The axle went back in and significantly the spring perches on the axle lined up nicely with the Landies springs. This makes life easy and fitting of the axle pretty quick. A quick check of ride heights brings the front to a level that is 2" over the rear, and a lift of 4" all up. This is a bit higher than what I was after reducing this is something to think about. The springs are very soft after jumping on them.

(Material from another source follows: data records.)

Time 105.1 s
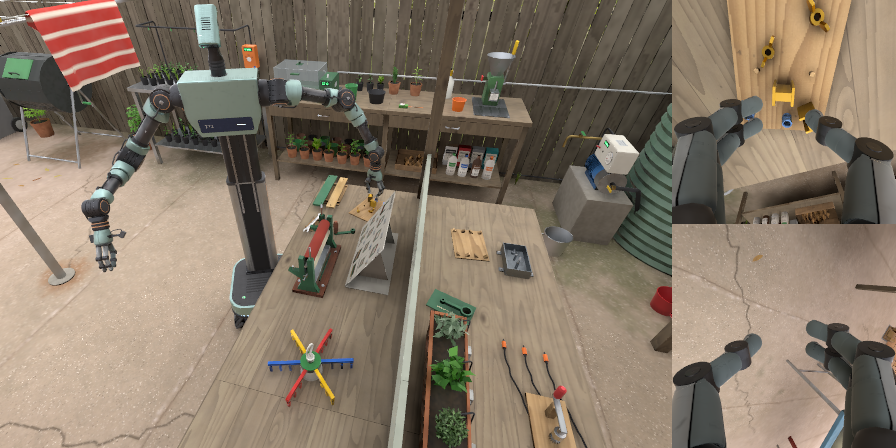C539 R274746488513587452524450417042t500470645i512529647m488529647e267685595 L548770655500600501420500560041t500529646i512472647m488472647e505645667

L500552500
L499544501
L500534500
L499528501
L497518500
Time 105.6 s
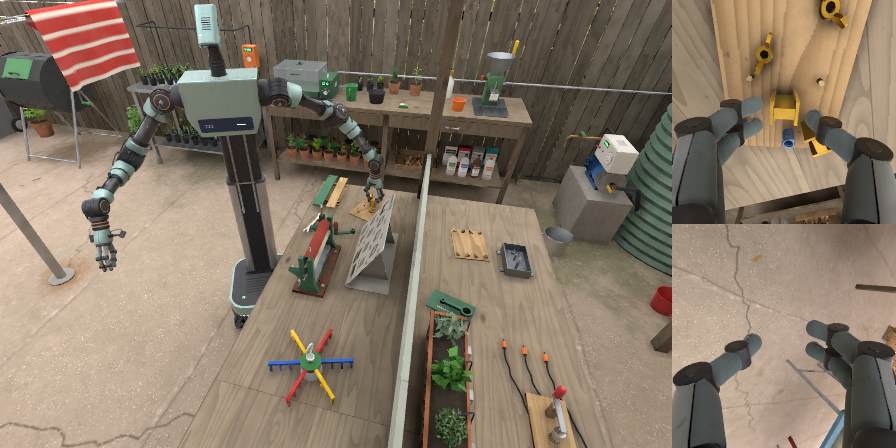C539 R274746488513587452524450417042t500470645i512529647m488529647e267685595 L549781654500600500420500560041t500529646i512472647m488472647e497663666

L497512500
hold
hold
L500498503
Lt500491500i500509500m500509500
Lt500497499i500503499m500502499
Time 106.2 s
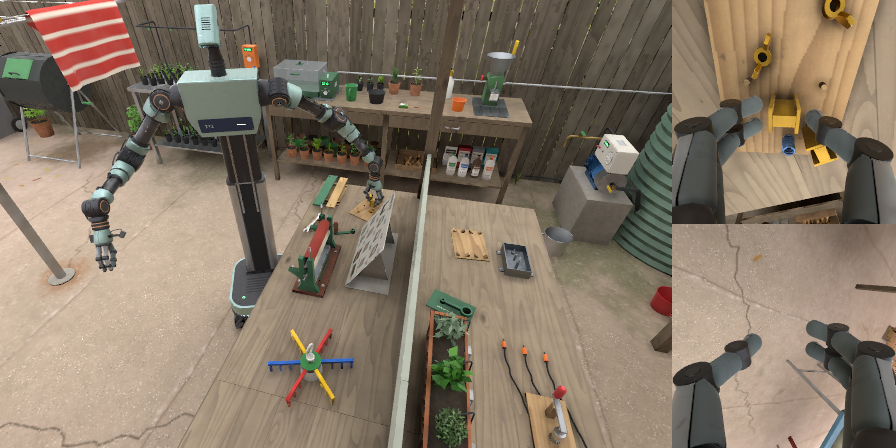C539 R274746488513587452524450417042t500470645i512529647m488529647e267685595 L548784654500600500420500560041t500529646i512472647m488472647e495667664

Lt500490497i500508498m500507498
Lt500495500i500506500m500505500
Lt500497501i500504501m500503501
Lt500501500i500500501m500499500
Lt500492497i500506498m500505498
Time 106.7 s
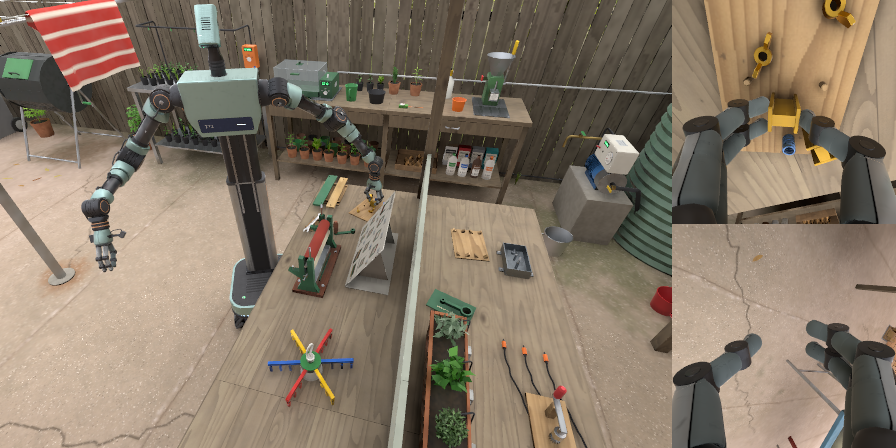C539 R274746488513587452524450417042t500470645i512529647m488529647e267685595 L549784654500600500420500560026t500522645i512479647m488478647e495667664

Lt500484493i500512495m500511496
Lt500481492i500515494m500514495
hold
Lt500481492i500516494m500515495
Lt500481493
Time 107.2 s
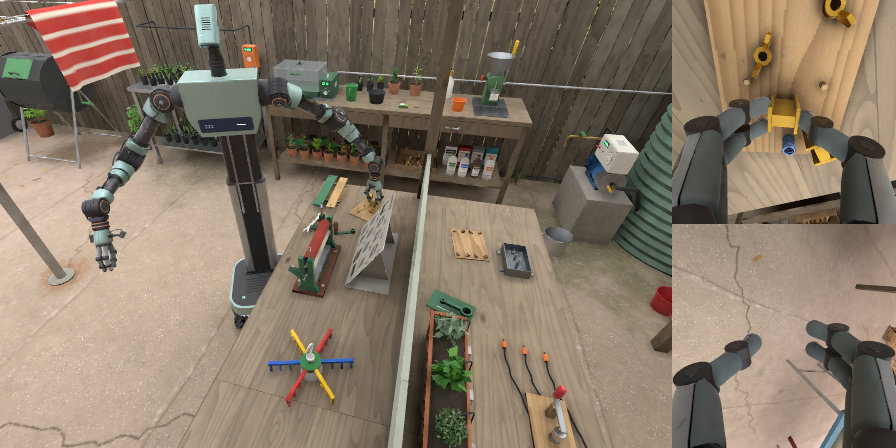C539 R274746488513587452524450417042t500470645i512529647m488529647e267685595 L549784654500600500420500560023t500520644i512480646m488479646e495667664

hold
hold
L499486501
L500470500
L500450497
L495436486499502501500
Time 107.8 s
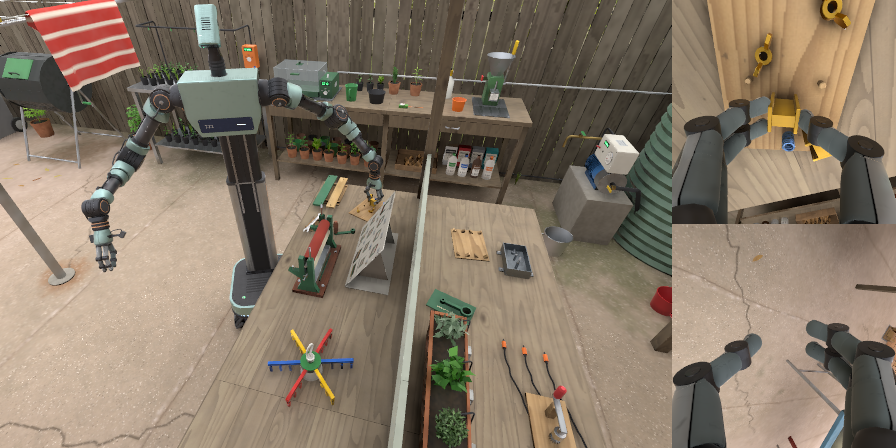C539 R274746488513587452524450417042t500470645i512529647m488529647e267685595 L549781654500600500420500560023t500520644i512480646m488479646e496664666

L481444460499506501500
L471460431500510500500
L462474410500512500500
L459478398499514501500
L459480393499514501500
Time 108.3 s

Some better pics of the IIa's new stance.Initially I thought the back had come up by 2" and the front by 4", but it seems the guards are not the same front / back and my measurements are out. When the wheels are compared to the sills it looks like the ride height is level, though not with the top of the guards. Maybe I should trim the rear guards to match???
and the spring over.
The DS spring plate still needs the long U-bolt attached. The plate needs to be redrilled for this as the perch is not manufactures at 90 degrees to the axle housings, and so the holes are offset, especially in relation to the spring pack bolt. Again the spring plates have been swapped and its looking like the factory shocks will work with this setup. Again the angle of the shock will be at about 45 degrees giving extra travel but less effectiveness. The steering damper will bolt straight into the standard Hilux position, and the steering is still to be connected
The hilux diffs were about $400 I think it was with 4.88 ratios. I've thought long and hard about replacing them again with wider diffs, which will also allow using an outboard coil setup and give it some extra stability, but will just leave it. I don't think I'd use the nissans, because its hard to get good CV's for them. They're no better than the toyota ones, but strong Toy ones are everywhere. I think the LC60 axles would be very good though. These also all come, as far as I know, in 4.11 gears which is good for 33-35's, the LC60 power steer will bolt straight up and parts are cheap (about $700 for axles complete). The trade off though is the diff pumpkins are a lot bigger and so to maintain the clearance you need to run bigger tyres. 29's on a Rover has the same clearance as 31's on a Patrol/LC, which is why 've stayed with Hilux diffs (very similar to Rover clearances)
Another option! People are getting into fitting Hilux diff centres to Rover axles. I'm pretty sure the Rover axles are comparibly wide, though rover runs less offset in the rims. Redrill the axle housing to suit the Toyota 3rd member and in it goes. These are a lot stronger than the rover units with Toyotas Hypoid setup. Jack McNamara will make lockers to suit Rover 24 spline axles also, or the axles need to be made from Toy 31 spline to rover 24 spline. The pinion does need to have a solid spacer though, not the standard crush tube, or that will still give.